Cetuximab was the first EGFR inhibitor to be used for colorectal cancer. Its mechanism of action is on the extracellular portion of the EGFR which induces cell division via several mitogen-activated protein kinases (MAPK). When it was initially trialled, cetuximab was used as a combination therapy in patients who had failed first- and second-line therapy.38,39 Cetuximab was thought to be most useful for patients who displayed abnormal EGFR activity; however, it became obvious that EGFR expression alone was not sufficient as a marker of cetuximab efficacy. One could have predicted this based on comprehension of the MAPK pathway (Fig. 9-1), in which K-ras acts as an intracellular downstream mediator of the cell signaling pathway.

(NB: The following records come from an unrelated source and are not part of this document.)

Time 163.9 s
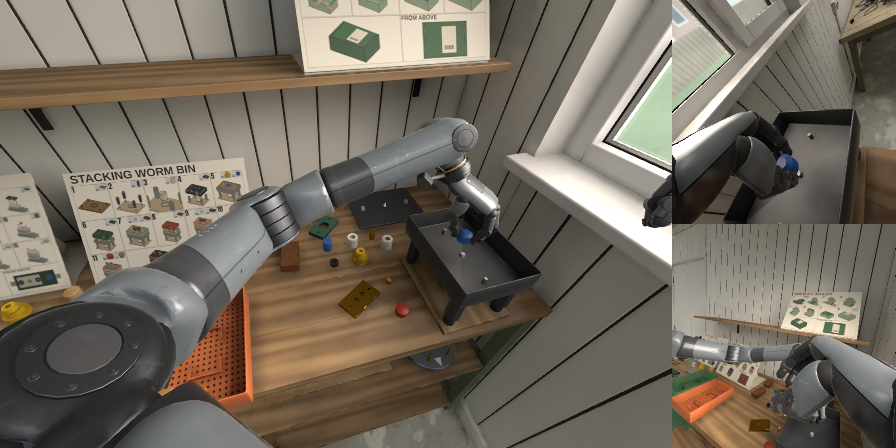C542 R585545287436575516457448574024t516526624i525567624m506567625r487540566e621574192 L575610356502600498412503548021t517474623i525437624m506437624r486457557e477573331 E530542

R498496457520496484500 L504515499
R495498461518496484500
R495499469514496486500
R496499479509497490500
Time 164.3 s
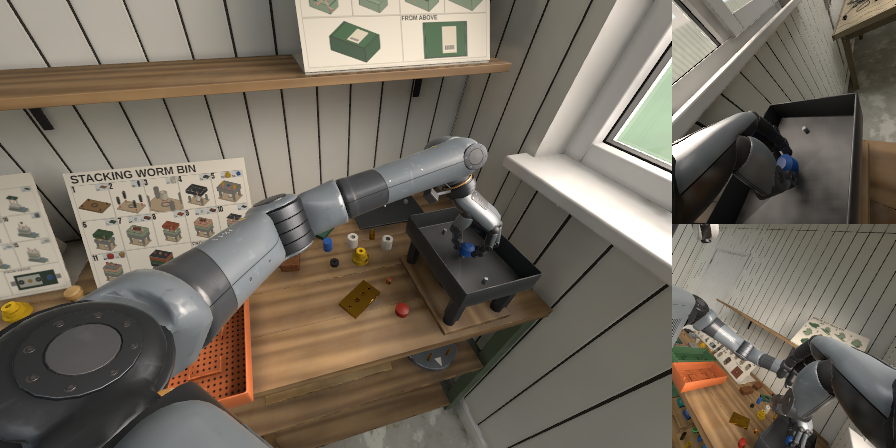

A mutation in K-ras, therefore, would render upstream EGFR inhibition useless.40,41 In similar fashion, it has been shown that mutations in B-raf, the intracellular target of ras, also render anti-EGFR therapies useless.42 With improved patient selection based on these mutational status, EGFR inhibitors have shown promise as targeted therapy in combination with standard chemotherapy regimens for K-ras/B-raf WT patients, as evidenced by several trials (Table 9-4).39,43–47 Panitumumab acts in similar fashion to cetuximab, and showed modest benefit in the PRIME trial as combination first-line therapy with a platinum-based regimen.48 EGFR inhibitors as a group can cause dermatologic side effects as well as electrolyte imbalances, and patients should be periodically evaluated with lab work.
FIGURE 9-1
Diagram demonstrating epidermal growth factor receptor (EGFR)–mediated pathways to cell signaling. The epidermal growth factor (EGF) ligand attaches to the extracellular EGFR leading to dimerization and autophosphorylation of the receptor. This leads to activation of several signal transduction cascades, principally the MAPK, and AKT pathways, leading to DNA synthesis and cell proliferation.